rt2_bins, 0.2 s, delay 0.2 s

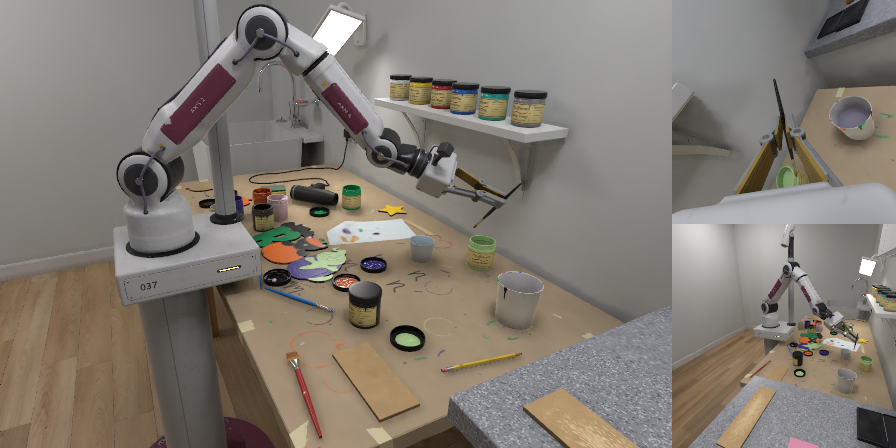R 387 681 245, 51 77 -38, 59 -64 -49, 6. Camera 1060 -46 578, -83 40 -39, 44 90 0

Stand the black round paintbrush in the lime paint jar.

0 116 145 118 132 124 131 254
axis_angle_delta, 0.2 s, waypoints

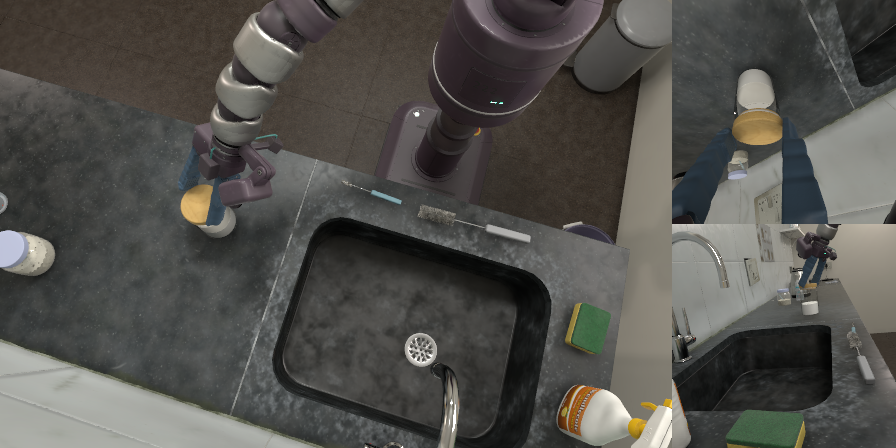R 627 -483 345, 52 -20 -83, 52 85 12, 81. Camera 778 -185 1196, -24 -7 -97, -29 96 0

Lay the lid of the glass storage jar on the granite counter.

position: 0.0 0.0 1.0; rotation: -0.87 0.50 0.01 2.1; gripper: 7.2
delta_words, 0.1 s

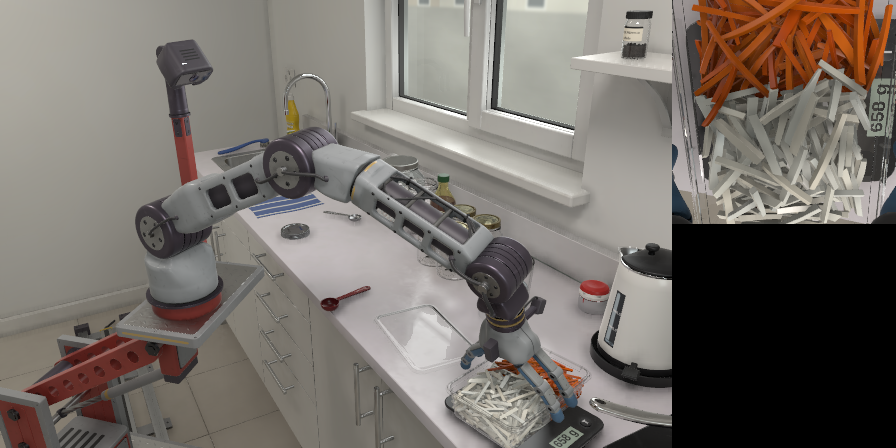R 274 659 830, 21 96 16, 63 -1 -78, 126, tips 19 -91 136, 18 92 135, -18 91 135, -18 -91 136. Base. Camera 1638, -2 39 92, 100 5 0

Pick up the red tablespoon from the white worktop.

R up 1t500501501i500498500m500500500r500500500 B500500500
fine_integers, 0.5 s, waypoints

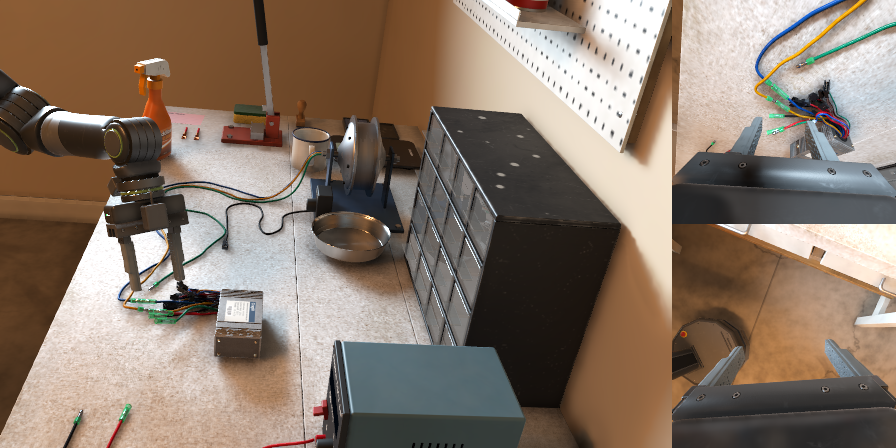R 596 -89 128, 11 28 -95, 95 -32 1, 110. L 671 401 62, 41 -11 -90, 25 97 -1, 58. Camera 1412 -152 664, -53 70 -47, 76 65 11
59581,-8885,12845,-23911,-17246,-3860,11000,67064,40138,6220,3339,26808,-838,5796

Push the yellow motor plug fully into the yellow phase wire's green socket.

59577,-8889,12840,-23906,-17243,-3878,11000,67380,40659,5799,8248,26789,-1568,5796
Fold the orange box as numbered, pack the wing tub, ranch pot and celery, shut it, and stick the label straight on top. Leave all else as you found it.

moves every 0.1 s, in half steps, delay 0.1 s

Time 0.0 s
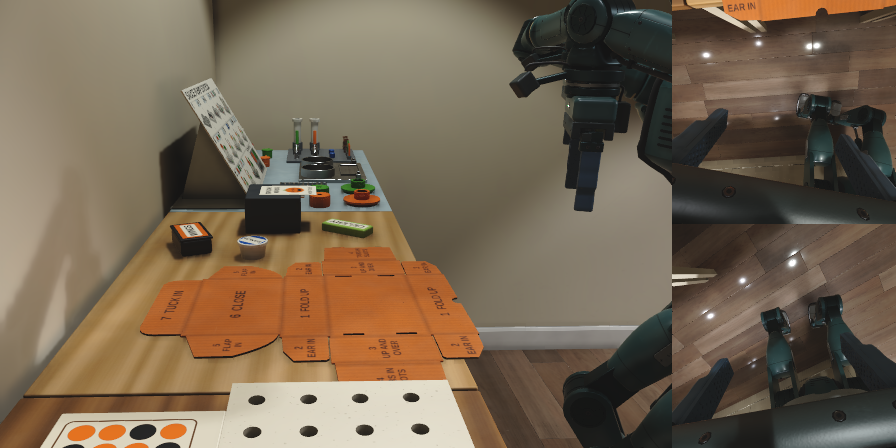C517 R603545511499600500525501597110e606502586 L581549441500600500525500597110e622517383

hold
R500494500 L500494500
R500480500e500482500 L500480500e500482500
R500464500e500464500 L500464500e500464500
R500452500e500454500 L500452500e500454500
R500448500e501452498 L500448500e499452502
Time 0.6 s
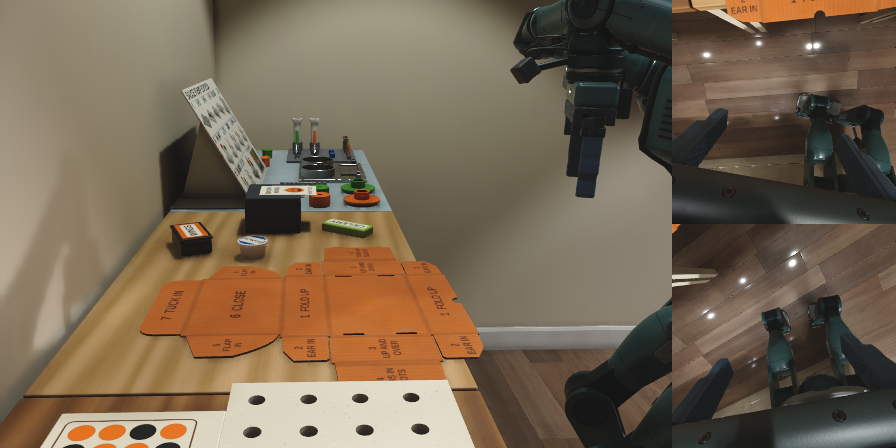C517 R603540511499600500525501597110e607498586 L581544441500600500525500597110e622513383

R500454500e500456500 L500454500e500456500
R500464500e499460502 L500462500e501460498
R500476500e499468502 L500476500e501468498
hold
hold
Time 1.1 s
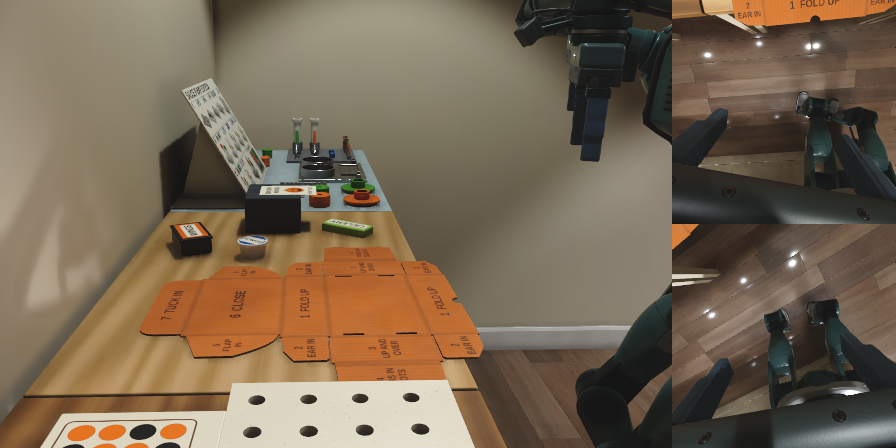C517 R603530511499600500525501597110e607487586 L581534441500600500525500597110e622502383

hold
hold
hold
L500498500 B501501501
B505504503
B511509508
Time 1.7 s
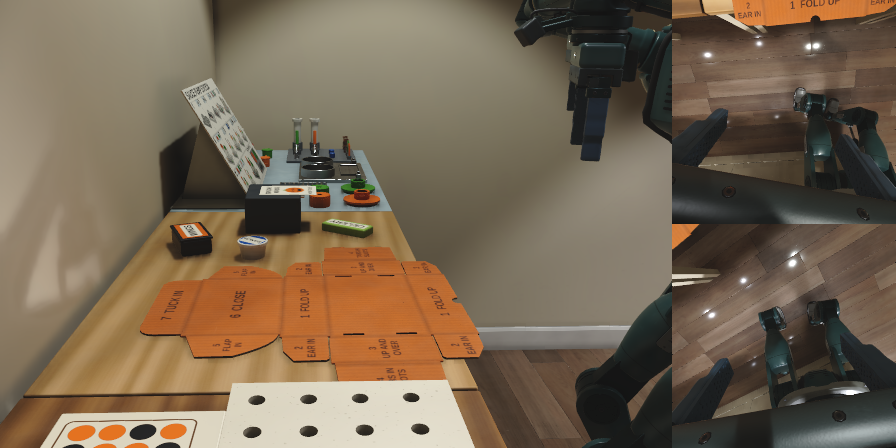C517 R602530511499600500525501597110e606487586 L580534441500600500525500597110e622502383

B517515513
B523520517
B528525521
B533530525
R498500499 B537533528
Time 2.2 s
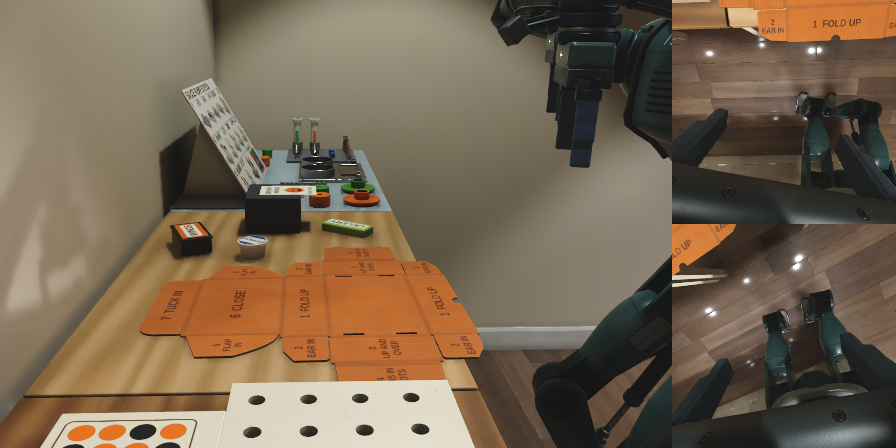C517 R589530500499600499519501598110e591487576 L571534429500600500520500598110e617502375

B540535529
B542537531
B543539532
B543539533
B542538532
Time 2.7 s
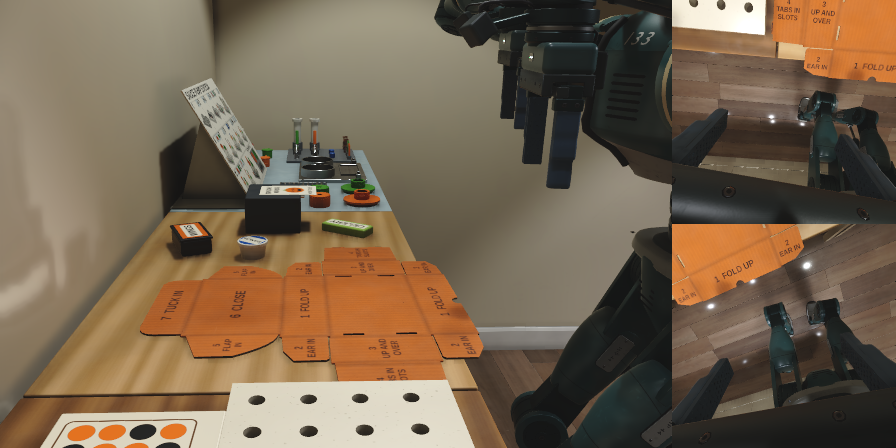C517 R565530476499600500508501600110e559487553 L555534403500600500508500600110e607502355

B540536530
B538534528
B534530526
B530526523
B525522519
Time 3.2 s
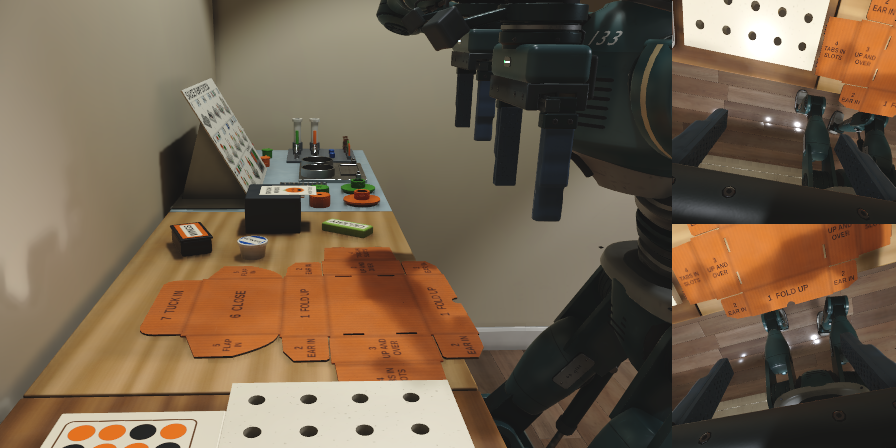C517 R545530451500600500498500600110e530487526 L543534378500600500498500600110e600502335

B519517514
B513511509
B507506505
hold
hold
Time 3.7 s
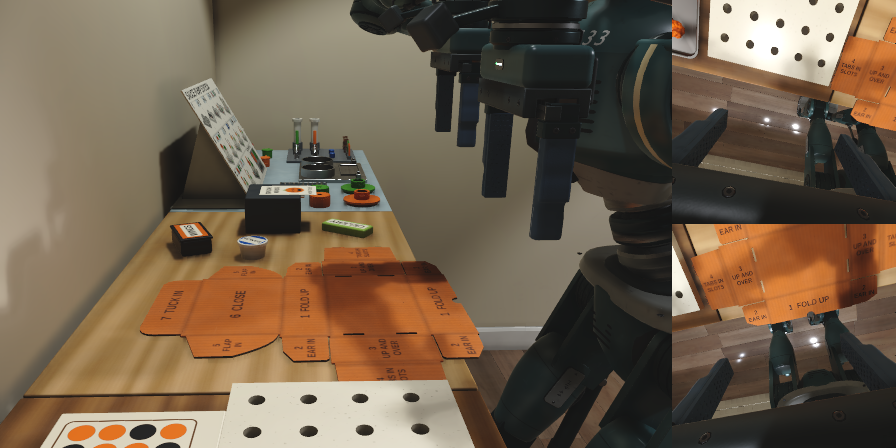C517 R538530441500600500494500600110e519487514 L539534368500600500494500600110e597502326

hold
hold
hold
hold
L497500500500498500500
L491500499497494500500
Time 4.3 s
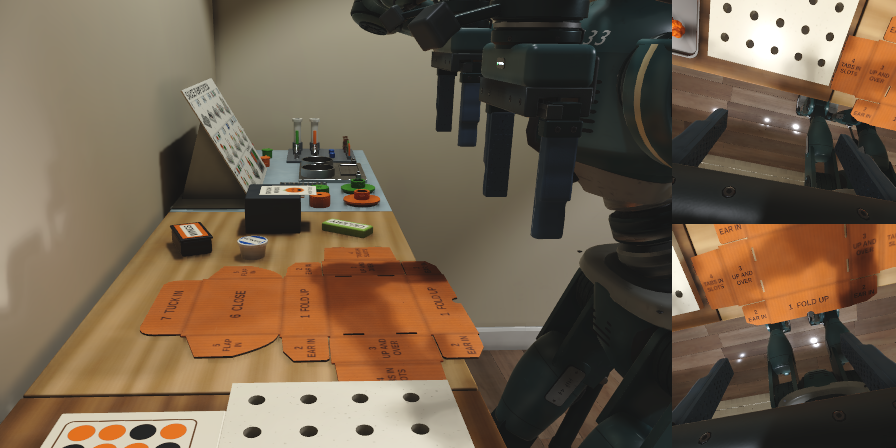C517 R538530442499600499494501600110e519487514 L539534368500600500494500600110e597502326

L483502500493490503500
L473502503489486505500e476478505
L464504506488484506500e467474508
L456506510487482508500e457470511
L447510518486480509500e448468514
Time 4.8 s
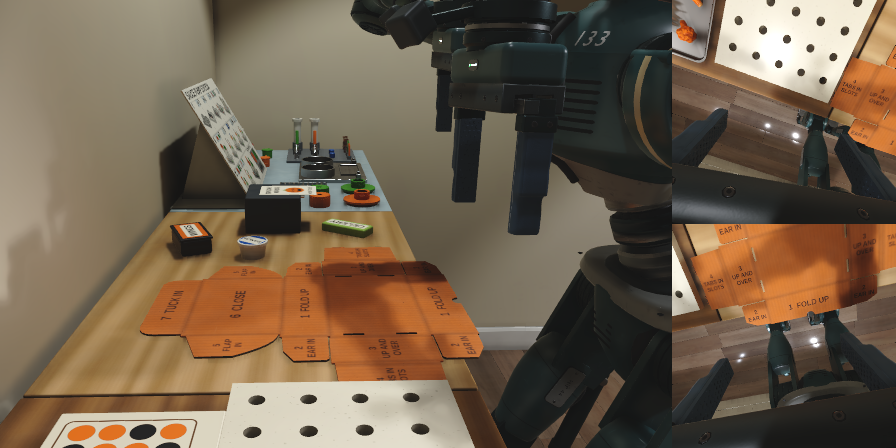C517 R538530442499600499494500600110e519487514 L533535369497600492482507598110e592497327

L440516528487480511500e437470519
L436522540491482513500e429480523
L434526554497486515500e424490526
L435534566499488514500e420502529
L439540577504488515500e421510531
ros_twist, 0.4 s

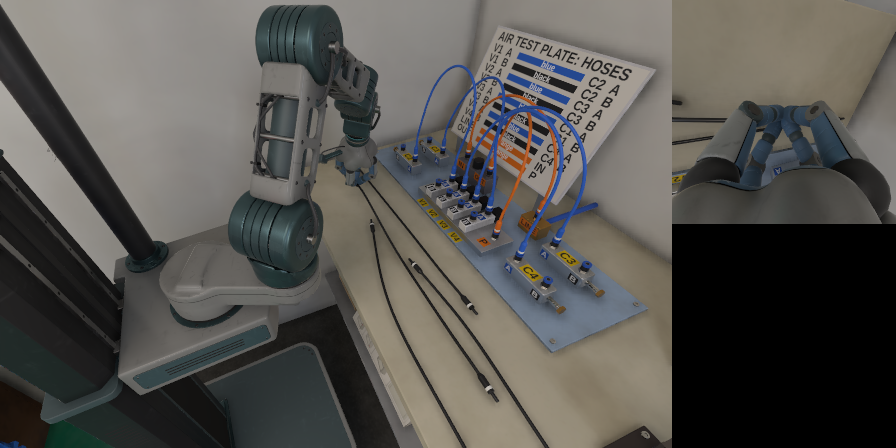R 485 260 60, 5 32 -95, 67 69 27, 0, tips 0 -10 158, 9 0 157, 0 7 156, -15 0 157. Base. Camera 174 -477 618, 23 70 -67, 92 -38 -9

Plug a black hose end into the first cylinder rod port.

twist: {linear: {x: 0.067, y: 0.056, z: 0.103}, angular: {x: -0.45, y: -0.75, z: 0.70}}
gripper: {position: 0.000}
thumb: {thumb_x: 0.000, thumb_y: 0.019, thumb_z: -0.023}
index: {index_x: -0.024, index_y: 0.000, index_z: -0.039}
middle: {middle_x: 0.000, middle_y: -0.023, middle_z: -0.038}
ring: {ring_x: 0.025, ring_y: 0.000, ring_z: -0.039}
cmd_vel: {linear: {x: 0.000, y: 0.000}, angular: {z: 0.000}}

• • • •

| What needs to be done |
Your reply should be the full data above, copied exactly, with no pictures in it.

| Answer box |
rt2_bins, 0.2 s, delay 0.2 s

R 387 681 245, 51 77 -38, 59 -64 -49, 6. Camera 1060 -46 578, -83 40 -39, 44 90 0

Stand the black round paintbrush in the lime paint jar.

0 116 145 118 132 124 131 254
axis_angle_delta, 0.2 s, waypoints

R 627 -483 345, 52 -20 -83, 52 85 12, 81. Camera 778 -185 1196, -24 -7 -97, -29 96 0

Lay the lid of the glass storage jar on the granite counter.

position: 0.0 0.0 1.0; rotation: -0.87 0.50 0.01 2.1; gripper: 7.2
delta_words, 0.1 s

R 274 659 830, 21 96 16, 63 -1 -78, 126, tips 19 -91 136, 18 92 135, -18 91 135, -18 -91 136. Base. Camera 1638, -2 39 92, 100 5 0

Pick up the red tablespoon from the white worktop.

R up 1t500501501i500498500m500500500r500500500 B500500500
fine_integers, 0.5 s, waypoints

R 596 -89 128, 11 28 -95, 95 -32 1, 110. L 671 401 62, 41 -11 -90, 25 97 -1, 58. Camera 1412 -152 664, -53 70 -47, 76 65 11
59581,-8885,12845,-23911,-17246,-3860,11000,67064,40138,6220,3339,26808,-838,5796

Push the yellow motor plug fully into the yellow phase wire's green socket.

59577,-8889,12840,-23906,-17243,-3878,11000,67380,40659,5799,8248,26789,-1568,5796
Fold the orange box as numbered, pack the wing tub, ranch pot and celery, shut it, and stick the label straight on top. Leave all else as you found it.

moves every 0.1 s, in half steps, delay 0.1 s

Time 0.0 s
C517 R603545511499600500525501597110e606502586 L581549441500600500525500597110e622517383

hold
R500494500 L500494500
R500480500e500482500 L500480500e500482500
R500464500e500464500 L500464500e500464500
R500452500e500454500 L500452500e500454500
R500448500e501452498 L500448500e499452502
Time 0.6 s
C517 R603540511499600500525501597110e607498586 L581544441500600500525500597110e622513383

R500454500e500456500 L500454500e500456500
R500464500e499460502 L500462500e501460498
R500476500e499468502 L500476500e501468498
hold
hold
Time 1.1 s
C517 R603530511499600500525501597110e607487586 L581534441500600500525500597110e622502383

hold
hold
hold
L500498500 B501501501
B505504503
B511509508
Time 1.7 s
C517 R602530511499600500525501597110e606487586 L580534441500600500525500597110e622502383

B517515513
B523520517
B528525521
B533530525
R498500499 B537533528
Time 2.2 s
C517 R589530500499600499519501598110e591487576 L571534429500600500520500598110e617502375

B540535529
B542537531
B543539532
B543539533
B542538532
Time 2.7 s
C517 R565530476499600500508501600110e559487553 L555534403500600500508500600110e607502355

B540536530
B538534528
B534530526
B530526523
B525522519
Time 3.2 s
C517 R545530451500600500498500600110e530487526 L543534378500600500498500600110e600502335

B519517514
B513511509
B507506505
hold
hold
Time 3.7 s
C517 R538530441500600500494500600110e519487514 L539534368500600500494500600110e597502326

hold
hold
hold
hold
L497500500500498500500
L491500499497494500500
Time 4.3 s
C517 R538530442499600499494501600110e519487514 L539534368500600500494500600110e597502326

L483502500493490503500
L473502503489486505500e476478505
L464504506488484506500e467474508
L456506510487482508500e457470511
L447510518486480509500e448468514
Time 4.8 s
C517 R538530442499600499494500600110e519487514 L533535369497600492482507598110e592497327

L440516528487480511500e437470519
L436522540491482513500e429480523
L434526554497486515500e424490526
L435534566499488514500e420502529
L439540577504488515500e421510531
ros_twist, 0.4 s

R 485 260 60, 5 32 -95, 67 69 27, 0, tips 0 -10 158, 9 0 157, 0 7 156, -15 0 157. Base. Camera 174 -477 618, 23 70 -67, 92 -38 -9

Plug a black hose end into the first cylinder rod port.

twist: {linear: {x: 0.067, y: 0.056, z: 0.103}, angular: {x: -0.45, y: -0.75, z: 0.70}}
gripper: {position: 0.000}
thumb: {thumb_x: 0.000, thumb_y: 0.019, thumb_z: -0.023}
index: {index_x: -0.024, index_y: 0.000, index_z: -0.039}
middle: {middle_x: 0.000, middle_y: -0.023, middle_z: -0.038}
ring: {ring_x: 0.025, ring_y: 0.000, ring_z: -0.039}
cmd_vel: {linear: {x: 0.000, y: 0.000}, angular: {z: 0.000}}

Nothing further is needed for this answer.